Vitamin D toxicity is the condition in which the body gets surplus vitamin D. The ailment may manifest signs like nausea, vomiting, constipation, weight loss, weakness, poor appetite, and can also lead to kidney damage and hypercalcemia (high levels of calcium in the blood). Hypercalcemia results in confusion, disorientation, and heart rhythm complications.
Functions of vitamin D
Vitamin D is without a doubt one of the most important nutrients required for the overall well-being of the body. It performs various important functions, which include:
- Promoting bone health and enabling calcium absorption
- Improving muscle health
- Modulating the immune system
- Promoting cell growth
- Reducing inflammation, which prevents the occurrence of rheumatoid arthritis and psoriasis
- Upgrading cardiovascular health
- Regulating blood pressure
Who is at risk of vitamin D deficiency?
- Breastfed infants
- People who take medicines that affect vitamin D synthesis
- People with lymphoma (a type of cancer)
- Older adults
- People with dark skin
- People suffering from Crohn’s disease or an autoimmune disorder called celiac disease
- Obese people
- People who underwent gastric bypass surgery
- Those who have osteoporosis
- People with chronic kidney or liver complications
- People with hyperthyroidism
- People who smoke
Experts recommend seeking immediate medical assistance if you have any of the above-mentioned risk factors for vitamin D deficiency.
Tips to increase vitamin D levels
There are a few easily available foods that naturally contain a small amount of vitamin D, these include:
- Egg yolks
- Milk, cheese, other dairy products
- Breakfast cereals and oatmeals
- Soy drinks
Many multivitamin supplements contain vitamin D. There are vitamin D supplements also available that can help in managing the deficiency. If a person is vitamin D deficient, he/she can take these supplements after consulting their health care providers to improve the levels of vitamin D.

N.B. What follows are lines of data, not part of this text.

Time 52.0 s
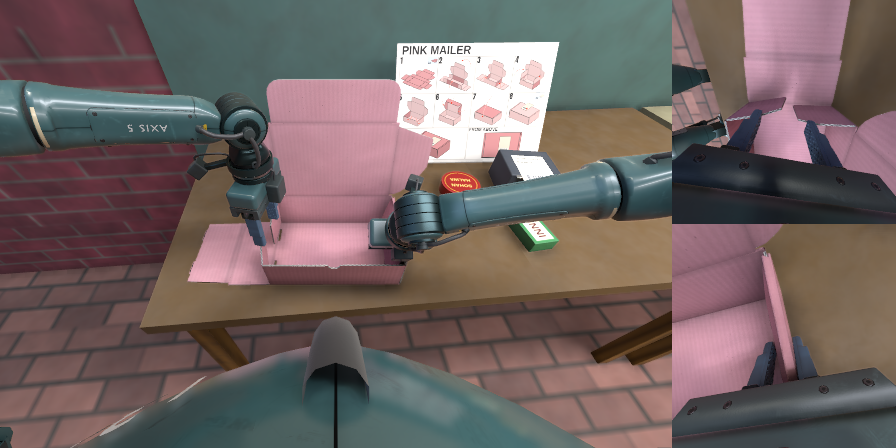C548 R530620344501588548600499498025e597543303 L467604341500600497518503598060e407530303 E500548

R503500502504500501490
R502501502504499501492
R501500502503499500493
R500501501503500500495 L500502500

The doctor will diagnose the condition and recommend the number of supplements to take and how long the prescription should be followed.
Vitamin D deficiency is the most prevalent vitamin deficiency in India which requires medical attention as it can lead to severe health complications.
The manifestation of vitamin D deficiency symptoms may take years or may not even occur, thus experts recommend that those who are liable for the aforesaid risk factors should get regularly checked for vitamin D levels to avoid any health complications related to vitamin D deficiency. When diagnosed early, the deficiency can also be managed by proper sunlight exposure, certain foods, and supplements.